07w45:2 Barack Obama, or this week's most popular article on the net

by timothy. 0 Comments

Goodbye to All That | Andrew Sullivan
http://www.theatlantic.com/doc/200712/obama
“Given this quiet, evolving consensus on policy, how do we account for the bitter, brutal tone of American politics? The answer lies mainly with the biggest and most influential generation in America: the Baby Boomers. The divide is still—amazingly—between those who fought in Vietnam and those who didn’t, and between those who fought and dissented and those who fought but never dissented at all. By defining the contours of the Boomer generation, it lasted decades. And with time came a strange intensity. The professionalization of the battle, and the emergence of an array of well-funded interest groups dedicated to continuing it, can be traced most proximately to the bitter confirmation fights over Robert Bork and Clarence Thomas, in 1987 and 1991 respectively. The presidency of Bill Clinton, who was elected with only 43 percent of the vote in 1992, crystallized the new reality. As soon as the Baby Boomers hit the commanding heights, the Vietnam power struggle rebooted. The facts mattered little in the face of such a divide. While Clinton was substantively a moderate conservative in policy, his countercultural origins led to the drama, ultimately, of religious warfare and even impeachment. Clinton clearly tried to bridge the Boomer split. But he was trapped on one side of it—and his personal foibles only reignited his generation’s agonies over sex and love and marriage. Even the failed impeachment didn’t bring the two sides to their senses, and the election of 2000 only made matters worse: Gore and Bush were almost designed to reflect the Boomers’ and the country’s divide, which deepened further.
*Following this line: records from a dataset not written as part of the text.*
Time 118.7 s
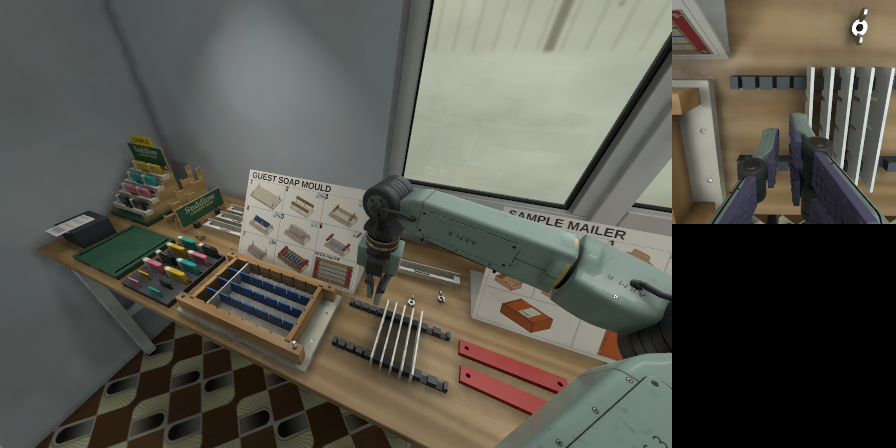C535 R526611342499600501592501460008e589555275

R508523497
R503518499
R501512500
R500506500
The trauma of 9/11 has tended to obscure the memory of that unprecedentedly bitter election, and its nail- biting aftermath, which verged on a constitutional crisis. But its legacy is very much still with us, made far worse by President Bush’s approach to dealing with it. Despite losing the popular vote, Bush governed as if he had won Reagan’s 49 states. Instead of cementing a coalition of the center-right, Bush and Rove set out to ensure that the new evangelical base of the Republicans would turn out more reliably in 2004. Instead of seeing the post-’60s divide as a wound to be healed, they poured acid on it.”